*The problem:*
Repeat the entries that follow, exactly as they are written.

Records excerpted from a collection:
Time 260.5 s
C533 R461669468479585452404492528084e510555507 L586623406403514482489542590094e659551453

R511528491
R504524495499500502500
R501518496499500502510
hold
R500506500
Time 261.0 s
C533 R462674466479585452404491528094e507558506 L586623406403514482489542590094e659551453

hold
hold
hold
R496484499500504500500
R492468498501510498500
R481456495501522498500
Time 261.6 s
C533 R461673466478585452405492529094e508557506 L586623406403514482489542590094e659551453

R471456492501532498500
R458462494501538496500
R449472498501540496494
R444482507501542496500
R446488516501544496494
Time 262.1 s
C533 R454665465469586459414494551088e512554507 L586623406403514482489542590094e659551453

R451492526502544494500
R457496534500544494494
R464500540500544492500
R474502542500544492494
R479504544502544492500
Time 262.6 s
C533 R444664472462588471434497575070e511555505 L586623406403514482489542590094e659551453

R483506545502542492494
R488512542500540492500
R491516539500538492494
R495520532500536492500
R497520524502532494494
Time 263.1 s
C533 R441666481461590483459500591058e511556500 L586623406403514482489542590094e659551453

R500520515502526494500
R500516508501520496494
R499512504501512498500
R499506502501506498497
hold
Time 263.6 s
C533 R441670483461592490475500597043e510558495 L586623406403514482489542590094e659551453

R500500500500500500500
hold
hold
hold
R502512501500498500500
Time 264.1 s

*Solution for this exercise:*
Time 260.5 s
C533 R461669468479585452404492528084e510555507 L586623406403514482489542590094e659551453

R511528491
R504524495499500502500
R501518496499500502510
hold
R500506500
Time 261.0 s
C533 R462674466479585452404491528094e507558506 L586623406403514482489542590094e659551453

hold
hold
hold
R496484499500504500500
R492468498501510498500
R481456495501522498500
Time 261.6 s
C533 R461673466478585452405492529094e508557506 L586623406403514482489542590094e659551453

R471456492501532498500
R458462494501538496500
R449472498501540496494
R444482507501542496500
R446488516501544496494
Time 262.1 s
C533 R454665465469586459414494551088e512554507 L586623406403514482489542590094e659551453

R451492526502544494500
R457496534500544494494
R464500540500544492500
R474502542500544492494
R479504544502544492500
Time 262.6 s
C533 R444664472462588471434497575070e511555505 L586623406403514482489542590094e659551453

R483506545502542492494
R488512542500540492500
R491516539500538492494
R495520532500536492500
R497520524502532494494
Time 263.1 s
C533 R441666481461590483459500591058e511556500 L586623406403514482489542590094e659551453

R500520515502526494500
R500516508501520496494
R499512504501512498500
R499506502501506498497
hold
Time 263.6 s
C533 R441670483461592490475500597043e510558495 L586623406403514482489542590094e659551453

R500500500500500500500
hold
hold
hold
R502512501500498500500
Time 264.1 s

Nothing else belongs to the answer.